Sie lag da und bildete sich ein, daß sie und ihre Getreuen ermordet werden, daß ihre Feinde das Haus anzünden würden, nachdem sie erst alle Ausgänge versperrt hatten. Es war ihr, als sende Jerusalem alle seine Fanatiker gegen sie aus, daß sie sie mit all dem Haß und all der Verzweiflungswut überfielen, die es innerhalb der Mauern dieser Stadt gab.
Sie bemühte sich, ihre gewohnte, frohe Zuversicht wiederzufinden.
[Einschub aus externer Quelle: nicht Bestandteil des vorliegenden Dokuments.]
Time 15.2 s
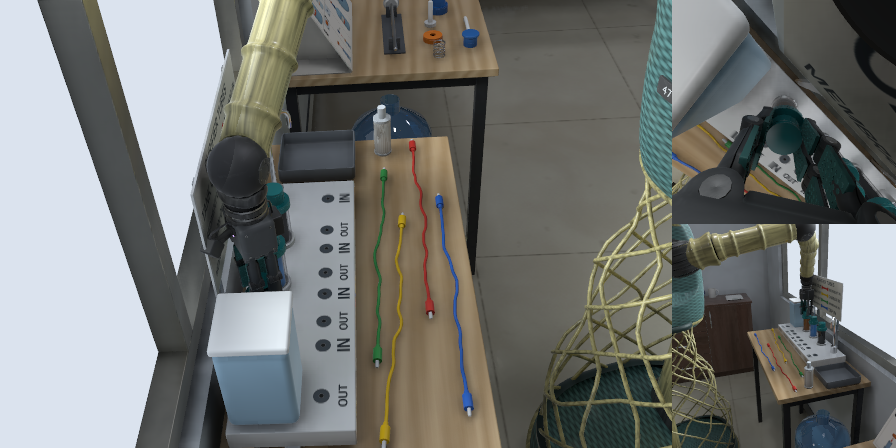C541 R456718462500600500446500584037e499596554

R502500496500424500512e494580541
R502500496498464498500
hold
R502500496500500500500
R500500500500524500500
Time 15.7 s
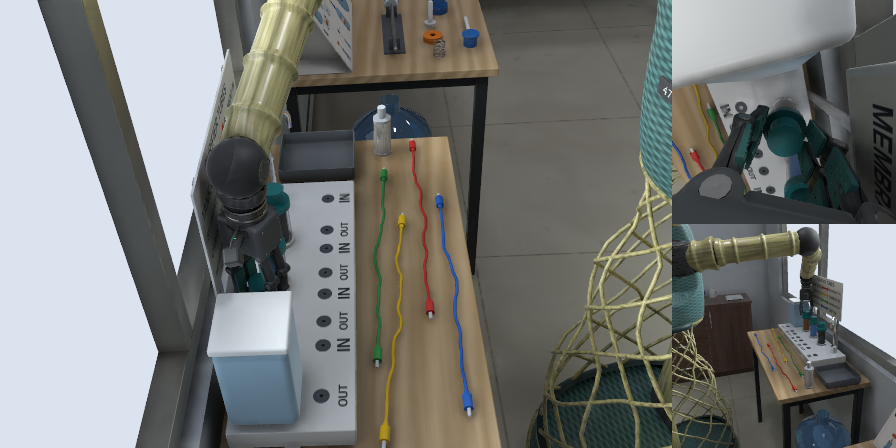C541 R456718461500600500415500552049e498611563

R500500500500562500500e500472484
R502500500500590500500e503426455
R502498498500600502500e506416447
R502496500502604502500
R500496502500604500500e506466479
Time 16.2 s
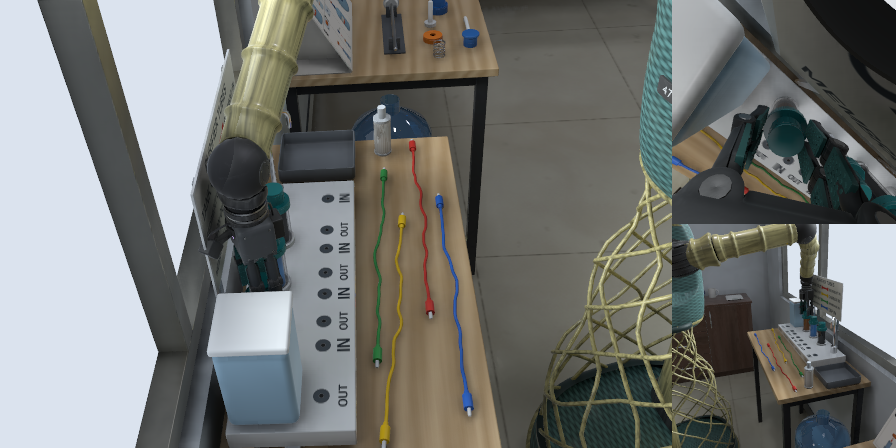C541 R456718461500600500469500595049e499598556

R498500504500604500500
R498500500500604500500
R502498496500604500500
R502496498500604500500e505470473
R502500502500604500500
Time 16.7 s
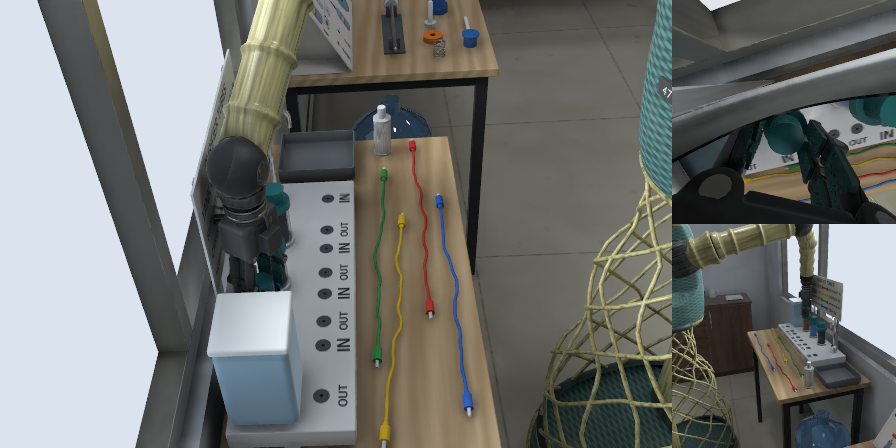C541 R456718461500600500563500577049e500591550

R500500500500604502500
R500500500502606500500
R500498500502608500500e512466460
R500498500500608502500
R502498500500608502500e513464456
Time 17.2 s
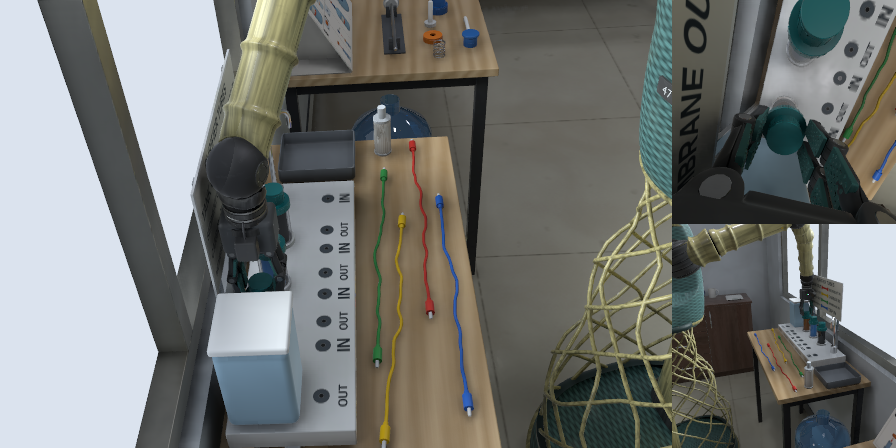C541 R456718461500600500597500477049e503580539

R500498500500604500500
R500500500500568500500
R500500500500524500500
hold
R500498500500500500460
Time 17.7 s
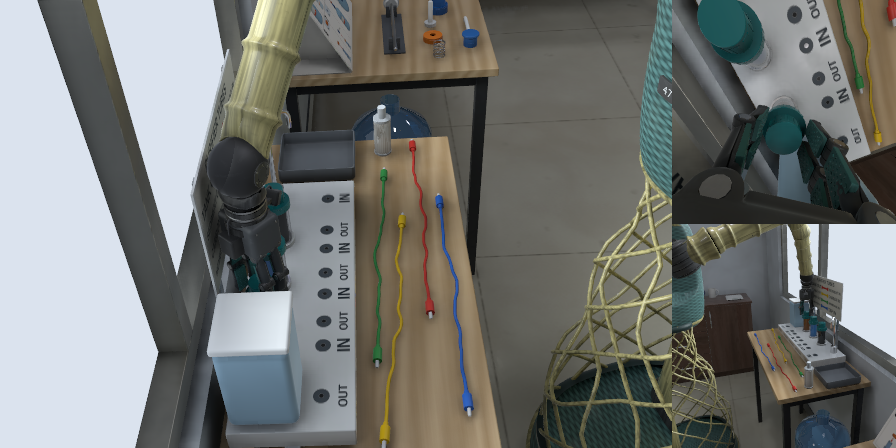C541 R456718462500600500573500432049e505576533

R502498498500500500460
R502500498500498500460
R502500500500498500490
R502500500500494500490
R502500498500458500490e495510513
Warum sollte sie gerade jetzt verzweifeln, wo ihre Macht so große Fortschritte gemacht hatte, wo die Gordonkolonie durch fünfzig prächtige schwedische Bauern verstärkt worden war, die von Amerika herübergekommen waren, und wo man von Schweden noch gar viele dieser guten, zuverlässigen Menschen erwartete. In Wirklichkeit waren die Aussichten für ihr Unternehmen nie so licht gewesen wie gerade jetzt.
Um der Angst zu entgehen, stand sie schließlich auf und warf einen langen, weißen Mantel über, um hinauszugehen. Sie öffnete eine kleine Hintertür und wanderte in der Richtung auf Jerusalem zu. Bald bog sie jedoch vom Wege ab und erstieg einen kleinen, steilen Hügel. Von dessen Gipfel konnte sie in der mondhellen Nacht die Stadt mit ihrer zackigen Mauerkrone und ihren unzähligen großen und kleinen Kuppeln sich vom Nachthimmel abheben sehen.
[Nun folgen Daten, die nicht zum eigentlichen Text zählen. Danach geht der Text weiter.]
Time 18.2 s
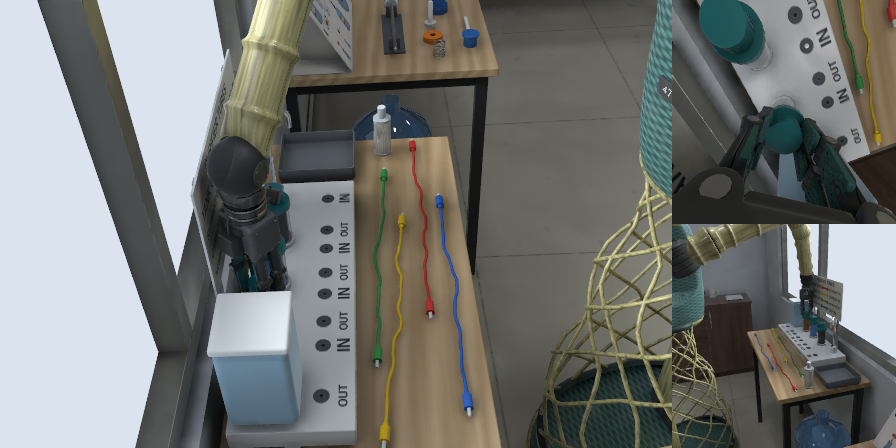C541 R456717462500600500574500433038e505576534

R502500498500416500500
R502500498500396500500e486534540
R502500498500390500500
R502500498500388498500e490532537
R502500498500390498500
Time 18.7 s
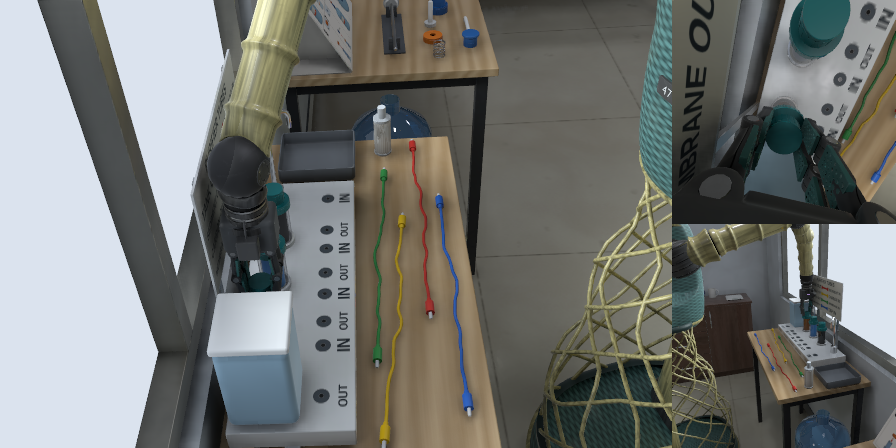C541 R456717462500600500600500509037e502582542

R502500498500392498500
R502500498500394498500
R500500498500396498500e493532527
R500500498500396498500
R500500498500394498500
Obwohl sie dastand und mit Angst und Unruhe kämpfte, beachtete sie doch die feierliche Schönheit der Natur. Palästinas grünlich weißer Mondschein goß seinen Schimmer über alles aus und verlieh allem ein Gepräge von etwas Wunderbarem und Geheimnisvollem. Plötzlich kam ihr der Gedanke, daß, ebenso wie es in alten Schlössern Zimmer gibt, in denen sich die Geister aufhalten, vielleicht diese uralte Stadt und die kahlen Hügel ringsumher die Gespensterstuben der alten Welt waren, ein Ort, wo man darauf gefaßt sein mußte, entschwundene Größen von den Bergen herabsteigen und die Toten der Vergangenheit in der Dunkelheit der Nacht umherschleichen zu sehen.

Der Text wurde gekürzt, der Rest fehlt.